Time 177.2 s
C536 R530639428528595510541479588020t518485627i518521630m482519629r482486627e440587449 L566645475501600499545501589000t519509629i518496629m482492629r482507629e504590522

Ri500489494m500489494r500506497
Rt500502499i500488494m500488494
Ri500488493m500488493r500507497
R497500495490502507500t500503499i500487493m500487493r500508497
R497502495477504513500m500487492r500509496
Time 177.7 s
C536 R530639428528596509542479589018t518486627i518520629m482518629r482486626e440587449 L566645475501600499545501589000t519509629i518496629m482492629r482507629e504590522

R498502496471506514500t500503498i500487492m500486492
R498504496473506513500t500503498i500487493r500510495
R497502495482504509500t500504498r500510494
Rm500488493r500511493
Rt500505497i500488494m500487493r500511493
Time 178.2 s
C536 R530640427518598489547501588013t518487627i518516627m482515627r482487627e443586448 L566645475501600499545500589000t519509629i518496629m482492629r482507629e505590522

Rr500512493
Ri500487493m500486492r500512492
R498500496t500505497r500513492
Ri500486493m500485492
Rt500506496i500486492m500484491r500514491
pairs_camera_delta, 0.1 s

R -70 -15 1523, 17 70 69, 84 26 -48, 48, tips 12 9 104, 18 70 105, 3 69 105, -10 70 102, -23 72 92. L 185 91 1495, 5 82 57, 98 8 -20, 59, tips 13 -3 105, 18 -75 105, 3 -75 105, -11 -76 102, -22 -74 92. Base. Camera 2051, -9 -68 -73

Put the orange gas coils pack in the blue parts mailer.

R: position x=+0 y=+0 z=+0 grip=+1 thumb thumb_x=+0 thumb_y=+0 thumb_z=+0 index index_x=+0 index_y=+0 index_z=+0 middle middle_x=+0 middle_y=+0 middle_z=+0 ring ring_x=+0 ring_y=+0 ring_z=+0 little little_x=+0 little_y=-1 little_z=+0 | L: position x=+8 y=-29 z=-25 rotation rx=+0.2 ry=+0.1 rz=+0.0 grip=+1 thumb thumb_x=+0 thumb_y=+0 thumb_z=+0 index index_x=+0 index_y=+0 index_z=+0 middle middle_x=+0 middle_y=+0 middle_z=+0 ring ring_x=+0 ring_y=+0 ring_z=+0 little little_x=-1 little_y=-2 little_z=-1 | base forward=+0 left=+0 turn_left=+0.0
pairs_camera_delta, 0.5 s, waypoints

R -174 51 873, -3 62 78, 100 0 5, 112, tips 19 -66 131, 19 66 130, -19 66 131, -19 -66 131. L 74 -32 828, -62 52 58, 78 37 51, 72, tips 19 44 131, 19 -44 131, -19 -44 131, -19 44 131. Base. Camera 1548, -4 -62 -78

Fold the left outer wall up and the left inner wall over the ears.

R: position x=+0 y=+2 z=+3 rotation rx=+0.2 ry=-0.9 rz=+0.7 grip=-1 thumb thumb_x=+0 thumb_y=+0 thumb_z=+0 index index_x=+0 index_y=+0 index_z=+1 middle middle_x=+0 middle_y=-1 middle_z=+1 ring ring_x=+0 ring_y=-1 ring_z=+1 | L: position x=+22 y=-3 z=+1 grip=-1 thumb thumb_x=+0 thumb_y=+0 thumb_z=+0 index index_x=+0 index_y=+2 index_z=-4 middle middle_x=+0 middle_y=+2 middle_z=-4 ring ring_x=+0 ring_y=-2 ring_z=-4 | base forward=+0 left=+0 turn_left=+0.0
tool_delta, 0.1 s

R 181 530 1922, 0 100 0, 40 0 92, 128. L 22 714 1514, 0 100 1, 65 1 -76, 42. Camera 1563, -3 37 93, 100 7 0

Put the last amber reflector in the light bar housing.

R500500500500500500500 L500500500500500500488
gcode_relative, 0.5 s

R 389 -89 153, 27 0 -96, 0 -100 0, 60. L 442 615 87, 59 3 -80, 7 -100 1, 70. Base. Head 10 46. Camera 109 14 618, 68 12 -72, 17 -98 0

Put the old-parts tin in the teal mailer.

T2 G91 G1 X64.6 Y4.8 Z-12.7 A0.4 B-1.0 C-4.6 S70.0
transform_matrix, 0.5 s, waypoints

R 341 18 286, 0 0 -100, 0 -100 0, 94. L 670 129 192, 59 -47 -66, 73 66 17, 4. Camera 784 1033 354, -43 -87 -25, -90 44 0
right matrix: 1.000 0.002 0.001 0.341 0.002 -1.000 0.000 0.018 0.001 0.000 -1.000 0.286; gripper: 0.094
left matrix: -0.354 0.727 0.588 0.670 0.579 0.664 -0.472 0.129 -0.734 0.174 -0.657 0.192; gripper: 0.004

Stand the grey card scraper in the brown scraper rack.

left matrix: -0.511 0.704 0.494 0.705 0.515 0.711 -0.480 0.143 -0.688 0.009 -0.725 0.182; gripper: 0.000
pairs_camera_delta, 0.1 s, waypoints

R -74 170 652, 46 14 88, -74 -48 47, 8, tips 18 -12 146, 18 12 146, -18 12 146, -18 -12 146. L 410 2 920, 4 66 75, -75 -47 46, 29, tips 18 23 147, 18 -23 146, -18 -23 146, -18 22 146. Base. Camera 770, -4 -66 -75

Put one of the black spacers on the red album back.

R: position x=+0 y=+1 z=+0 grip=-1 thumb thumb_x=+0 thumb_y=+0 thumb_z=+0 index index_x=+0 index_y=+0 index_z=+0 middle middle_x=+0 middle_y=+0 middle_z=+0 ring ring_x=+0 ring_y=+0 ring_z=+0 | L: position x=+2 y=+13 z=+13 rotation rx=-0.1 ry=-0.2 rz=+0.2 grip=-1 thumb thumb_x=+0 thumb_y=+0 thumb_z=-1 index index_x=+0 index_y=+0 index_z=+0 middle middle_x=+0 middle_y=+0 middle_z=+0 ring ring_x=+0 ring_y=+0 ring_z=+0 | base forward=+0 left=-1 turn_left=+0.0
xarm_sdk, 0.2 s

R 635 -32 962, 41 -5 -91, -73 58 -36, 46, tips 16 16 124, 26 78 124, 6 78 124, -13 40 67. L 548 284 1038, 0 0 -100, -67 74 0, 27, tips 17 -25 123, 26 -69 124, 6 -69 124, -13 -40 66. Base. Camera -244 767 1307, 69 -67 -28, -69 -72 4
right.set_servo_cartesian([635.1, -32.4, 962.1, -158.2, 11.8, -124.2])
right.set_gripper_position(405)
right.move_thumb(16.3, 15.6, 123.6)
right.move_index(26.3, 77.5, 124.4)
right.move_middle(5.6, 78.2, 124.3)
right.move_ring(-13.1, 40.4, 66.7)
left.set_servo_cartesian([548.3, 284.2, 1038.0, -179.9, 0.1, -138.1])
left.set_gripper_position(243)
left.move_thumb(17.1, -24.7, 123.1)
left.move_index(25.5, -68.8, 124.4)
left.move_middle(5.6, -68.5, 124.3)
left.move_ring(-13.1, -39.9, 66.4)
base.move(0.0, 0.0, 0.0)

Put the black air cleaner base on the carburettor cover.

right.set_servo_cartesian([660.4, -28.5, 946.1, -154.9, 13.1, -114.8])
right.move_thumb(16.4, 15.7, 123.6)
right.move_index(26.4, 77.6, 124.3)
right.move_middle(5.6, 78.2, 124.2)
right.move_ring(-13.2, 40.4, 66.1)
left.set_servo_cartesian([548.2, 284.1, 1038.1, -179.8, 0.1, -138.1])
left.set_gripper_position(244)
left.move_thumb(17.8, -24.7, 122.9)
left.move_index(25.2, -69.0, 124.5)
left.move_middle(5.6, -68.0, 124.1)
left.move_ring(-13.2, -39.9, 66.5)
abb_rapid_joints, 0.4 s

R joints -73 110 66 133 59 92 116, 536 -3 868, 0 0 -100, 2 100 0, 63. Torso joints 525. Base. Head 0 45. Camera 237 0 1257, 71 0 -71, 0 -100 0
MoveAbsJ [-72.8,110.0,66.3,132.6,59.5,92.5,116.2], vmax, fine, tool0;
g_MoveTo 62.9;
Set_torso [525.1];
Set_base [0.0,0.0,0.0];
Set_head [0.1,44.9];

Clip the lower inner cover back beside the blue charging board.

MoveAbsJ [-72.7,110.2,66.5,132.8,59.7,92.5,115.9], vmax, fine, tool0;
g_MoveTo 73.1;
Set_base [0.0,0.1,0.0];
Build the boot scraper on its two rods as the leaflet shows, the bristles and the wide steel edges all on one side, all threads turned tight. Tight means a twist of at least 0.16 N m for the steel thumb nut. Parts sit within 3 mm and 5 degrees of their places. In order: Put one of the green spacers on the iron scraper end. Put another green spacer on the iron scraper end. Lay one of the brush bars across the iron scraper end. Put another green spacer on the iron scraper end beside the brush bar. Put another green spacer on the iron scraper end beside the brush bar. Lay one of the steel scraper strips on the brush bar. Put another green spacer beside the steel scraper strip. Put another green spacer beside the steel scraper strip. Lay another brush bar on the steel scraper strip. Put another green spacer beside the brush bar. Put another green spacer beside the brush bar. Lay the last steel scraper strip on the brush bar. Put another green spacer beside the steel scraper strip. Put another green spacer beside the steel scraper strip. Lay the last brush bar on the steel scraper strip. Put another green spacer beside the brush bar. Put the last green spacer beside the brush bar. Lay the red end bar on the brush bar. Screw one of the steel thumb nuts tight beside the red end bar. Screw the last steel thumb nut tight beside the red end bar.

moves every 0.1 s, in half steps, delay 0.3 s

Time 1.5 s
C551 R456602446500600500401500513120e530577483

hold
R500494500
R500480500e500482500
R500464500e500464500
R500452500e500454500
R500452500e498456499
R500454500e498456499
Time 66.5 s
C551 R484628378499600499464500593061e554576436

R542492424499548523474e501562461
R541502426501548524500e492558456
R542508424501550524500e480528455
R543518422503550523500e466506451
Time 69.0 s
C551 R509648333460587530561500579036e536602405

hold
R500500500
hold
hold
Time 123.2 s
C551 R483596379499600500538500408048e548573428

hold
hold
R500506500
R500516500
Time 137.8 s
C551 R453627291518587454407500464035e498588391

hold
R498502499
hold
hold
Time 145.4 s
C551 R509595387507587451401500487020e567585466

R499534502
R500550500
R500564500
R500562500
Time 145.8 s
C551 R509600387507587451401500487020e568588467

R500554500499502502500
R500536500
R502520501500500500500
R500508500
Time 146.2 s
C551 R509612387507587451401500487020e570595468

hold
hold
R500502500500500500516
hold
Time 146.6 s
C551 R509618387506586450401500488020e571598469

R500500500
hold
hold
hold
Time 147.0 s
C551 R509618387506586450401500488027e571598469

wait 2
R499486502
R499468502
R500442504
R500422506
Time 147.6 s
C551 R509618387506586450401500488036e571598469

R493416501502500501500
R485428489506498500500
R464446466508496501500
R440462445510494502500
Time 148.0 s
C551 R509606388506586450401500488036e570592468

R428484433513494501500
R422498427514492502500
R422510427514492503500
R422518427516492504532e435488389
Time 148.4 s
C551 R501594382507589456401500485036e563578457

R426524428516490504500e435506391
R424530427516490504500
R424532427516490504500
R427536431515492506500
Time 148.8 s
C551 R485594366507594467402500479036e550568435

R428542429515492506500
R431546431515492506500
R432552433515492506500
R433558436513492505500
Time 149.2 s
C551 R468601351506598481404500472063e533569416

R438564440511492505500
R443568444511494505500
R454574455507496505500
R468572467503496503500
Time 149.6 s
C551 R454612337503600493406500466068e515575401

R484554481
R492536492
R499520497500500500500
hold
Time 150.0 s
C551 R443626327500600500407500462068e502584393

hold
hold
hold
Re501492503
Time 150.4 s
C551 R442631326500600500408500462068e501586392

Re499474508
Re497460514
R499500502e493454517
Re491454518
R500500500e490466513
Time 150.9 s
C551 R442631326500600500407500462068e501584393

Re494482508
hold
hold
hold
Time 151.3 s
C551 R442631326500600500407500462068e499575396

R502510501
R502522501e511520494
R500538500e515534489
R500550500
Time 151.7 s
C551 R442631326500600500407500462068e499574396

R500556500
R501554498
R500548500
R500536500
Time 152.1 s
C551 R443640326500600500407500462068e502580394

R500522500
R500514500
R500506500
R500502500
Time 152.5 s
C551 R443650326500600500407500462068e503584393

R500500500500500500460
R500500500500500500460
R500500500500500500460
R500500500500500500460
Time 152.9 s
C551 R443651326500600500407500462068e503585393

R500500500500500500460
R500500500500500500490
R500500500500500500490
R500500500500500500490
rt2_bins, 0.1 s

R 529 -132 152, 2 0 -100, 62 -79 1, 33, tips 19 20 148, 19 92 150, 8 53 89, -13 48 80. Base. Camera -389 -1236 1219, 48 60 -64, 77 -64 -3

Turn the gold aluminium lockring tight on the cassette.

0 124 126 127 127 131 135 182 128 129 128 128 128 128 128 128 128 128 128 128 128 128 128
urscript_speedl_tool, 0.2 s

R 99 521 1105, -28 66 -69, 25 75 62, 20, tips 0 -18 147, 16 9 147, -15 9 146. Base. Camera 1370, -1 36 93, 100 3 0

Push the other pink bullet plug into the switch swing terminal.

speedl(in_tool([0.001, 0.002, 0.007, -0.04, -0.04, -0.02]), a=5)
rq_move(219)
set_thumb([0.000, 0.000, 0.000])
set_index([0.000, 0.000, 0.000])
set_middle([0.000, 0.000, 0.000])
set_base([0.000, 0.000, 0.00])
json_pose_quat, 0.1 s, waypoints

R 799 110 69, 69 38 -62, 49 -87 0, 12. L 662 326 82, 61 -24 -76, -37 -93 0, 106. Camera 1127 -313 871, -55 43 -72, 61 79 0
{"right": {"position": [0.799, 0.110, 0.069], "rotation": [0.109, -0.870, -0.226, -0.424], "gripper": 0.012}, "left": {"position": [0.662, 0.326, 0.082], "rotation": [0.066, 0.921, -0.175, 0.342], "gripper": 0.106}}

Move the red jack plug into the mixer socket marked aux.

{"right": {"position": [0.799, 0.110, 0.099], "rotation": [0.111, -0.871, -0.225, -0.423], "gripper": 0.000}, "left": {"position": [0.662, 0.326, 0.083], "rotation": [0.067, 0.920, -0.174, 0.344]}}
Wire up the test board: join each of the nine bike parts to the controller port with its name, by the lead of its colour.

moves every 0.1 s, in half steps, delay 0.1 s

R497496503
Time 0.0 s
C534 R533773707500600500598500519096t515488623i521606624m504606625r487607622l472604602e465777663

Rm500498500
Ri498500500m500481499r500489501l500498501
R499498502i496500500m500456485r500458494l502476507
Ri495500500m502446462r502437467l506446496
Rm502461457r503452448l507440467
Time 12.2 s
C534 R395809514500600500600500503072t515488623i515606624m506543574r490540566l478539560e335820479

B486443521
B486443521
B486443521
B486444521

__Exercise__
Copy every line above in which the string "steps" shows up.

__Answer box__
moves every 0.1 s, in half steps, delay 0.3 s
moves every 0.1 s, in half steps, delay 0.1 s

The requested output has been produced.